A Early, más que los cadáveres, lo que le inquietaba era ese maldito contenedor vacío de tres metros cuadrados que, según los rumores que corrían, era una jaula. Lee había intentado pasar por alto todas esas habladurías, pero nadie, por veterano que fuera, podía quedarse impasible ante aquello que estaban transportando a Nevada. La imagen de la jaula volvía a colarse entre los pensamientos de Early como si se tratara del recurrente recuerdo de una pesadilla. Cerró los ojos, incapaz de evitar que un escalofrío le recorriera todo el cuerpo.

—¿Quiénes demonios son esos? —dijo el teniente, levantando la voz.

Early abrió los ojos y miró al oficial. Vio que soltaba el auricular de la radio y sacaba un Colt automático del calibre 45 de la funda del cinturón.

Early levantó la vista y se sobresaltó al divisar a través del parabrisas a tres hombres vestidos de negro. Entrecerró los ojos y se puso bien las gafas para intentar percibir algo por entre las ráfagas de arena que desdibujaban los contornos de la carretera.

—¿Llevan capuchas y gafas protectoras? —preguntó justo en el momento en que el teniente abría la puerta y el aullido del viento se llevaba sus palabras junto con la arena.

—Este es un convoy propiedad del Gobierno de los Estados Unidos…

Eso fue todo lo que el joven teniente alcanzó a decir. El de en medio de los tres sacó lo que parecía una subametralladora Thompson y disparó contra el torso del oficial del Ejército tres ráfagas que lo derribaron, primero contra la puerta del coche y luego contra la calzada. El viento dispersó enseguida el rastro de sangre que salió de la espalda del teniente.

—¡Dios mío! —gritó Early.

Quedarse dentro del coche no era la mejor idea. Se deslizó a toda prisa por el asiento y salió como pudo en medio del viento y la arena; resbaló y cayó sobre una de sus rodillas; después consiguió ponerse en pie y a tientas se orientó tocando la parte de atrás del Chevy. Hizo un esfuerzo por ponerse a cubierto y se olvidó por completo de los restos y de los cuerpos que tenía la misión de proteger. Lo único que le importaba ahora era escapar. Se agachó todo lo que pudo y empezó a caminar hacia el primer camión de la fila; en ese momento, cinco balas del calibre 45 impactaron en su espalda. Early se desplomó sobre la carretera azotada por el viento y cayó rodando hasta la cuneta. Mientras se desangraba sobre la arena, vio a un hombre alto vestido con un uniforme de color negro. El hombre miró a su alrededor, después se agachó lentamente, apoyó una rodilla en el suelo y posó su mano, cubierta con un guante, sobre el tembloroso hombro de Early. El tono que empleó fue de disculpa, como si no hubiera sido él el causante de su muerte.

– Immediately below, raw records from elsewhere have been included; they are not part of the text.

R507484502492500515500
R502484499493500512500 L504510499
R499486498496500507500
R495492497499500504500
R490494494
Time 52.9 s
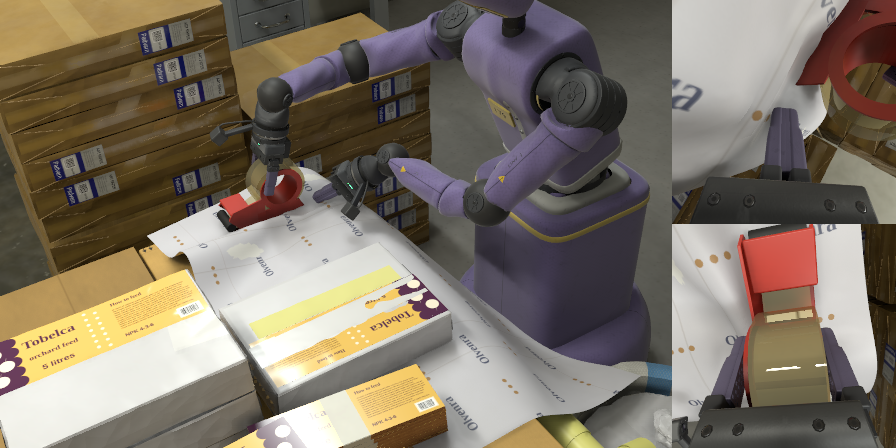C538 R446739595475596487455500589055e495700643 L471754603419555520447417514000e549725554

—Lo lamento, doctor, pero su jefe no comprende lo que es necesario hacer para mantener este país a salvo de nuestros enemigos —dijo lo suficientemente alto como para que el viento no se llevara sus palabras.

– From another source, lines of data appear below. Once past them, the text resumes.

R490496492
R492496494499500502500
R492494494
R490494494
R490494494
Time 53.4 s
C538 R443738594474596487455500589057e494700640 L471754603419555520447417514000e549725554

Early, presa de la confusión, solo pudo mirarlo sin articular palabra.

—La violencia controlada, correctamente planificada y llevada a cabo, es una herramienta muy útil, una herramienta novedosa, pero que nuestros actuales enemigos entienden a la perfección. —El hombre echó un vistazo alrededor, hizo un gesto contrariado con la cabeza y se acercó todavía más al oído del doctor. Los disparos se escuchaban a lo largo de la fila de camiones—. Lamento que hayan sido usted y estos muchachos americanos los que se hayan interpuesto en nuestro camino —dijo el hombre con tristeza—. Es una vergüenza, maldita sea.

El asesino, vestido de negro, agachó la cabeza mientras el doctor Early exhalaba su último aliento, luego se puso en pie y comenzó a dar órdenes.

A los demás integrantes del convoy militar les esperaba el mismo destino fatal. Desaparecerían junto con el cargamento recogido en una pequeña base aérea del desierto de Nuevo México y se convertirían en una leyenda, en un misterio que obsesionaría al país durante sesenta años y que conformaría el máximo caso de ocultación y encubrimiento de la historia de los Estados Unidos.

En medio de la arena del desierto, junto con la sangre de los muertos y los desaparecidos, el incidente Roswell acababa de nacer.